In STATA, this can be done using a quite general facility for looping over a series of variables and/or values - useful for much else than dealing with missing data codes. Two methods are provided, one of them documented in the current STATA help files and one of them not (because it is an obsolete facility which, however, is still supported). The documented features are described in the STATA help files under "foreach", "forvalues," and "while". These are quite hard to use, but worth mastering if you have ambitions to actually program STATA do and ado files.

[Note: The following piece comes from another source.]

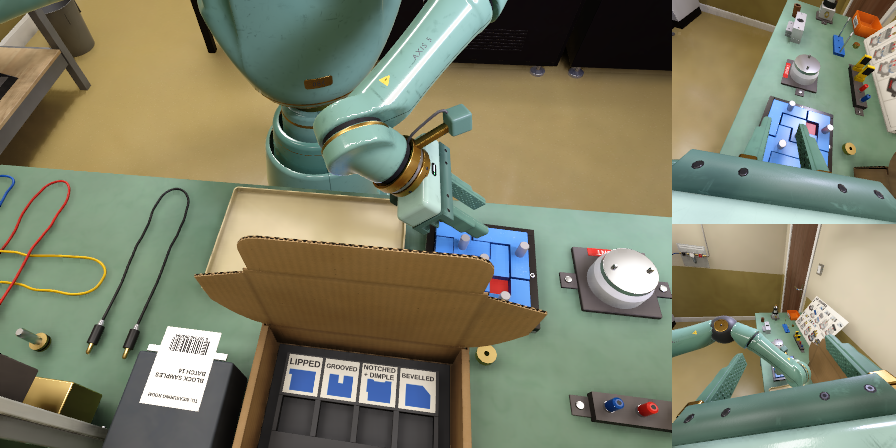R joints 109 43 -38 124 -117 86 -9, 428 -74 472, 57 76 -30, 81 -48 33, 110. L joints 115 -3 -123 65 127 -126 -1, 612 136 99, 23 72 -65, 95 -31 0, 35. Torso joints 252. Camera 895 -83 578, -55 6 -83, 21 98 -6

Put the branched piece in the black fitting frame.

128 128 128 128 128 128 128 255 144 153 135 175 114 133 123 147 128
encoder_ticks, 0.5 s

The undocumented features are far easier to use and are described in a document available at STATA old-style "for" command, which also contains examples for how these facilities can be used to deal with SPSS-style missing data codes. The ideas presented in these examples might be useful even to those who want to use the current STATA facilities in order to undertake missing data conversion.

 

SPECIAL NOTE regarding MISSING VALUES in STATA

While missing values in STATA are automatically taken into account by statistical and other commands, the  if  qualifier to STATA commands treats missing values as very large numbers, "regress a b if c > 5" includes in the regression analysis values of c greater than 5 and also any missing values. To specify non-missing values greater than 5 one would have to say "if c > 5 & c < ." This curious feature of the STATA command language causes much anguish!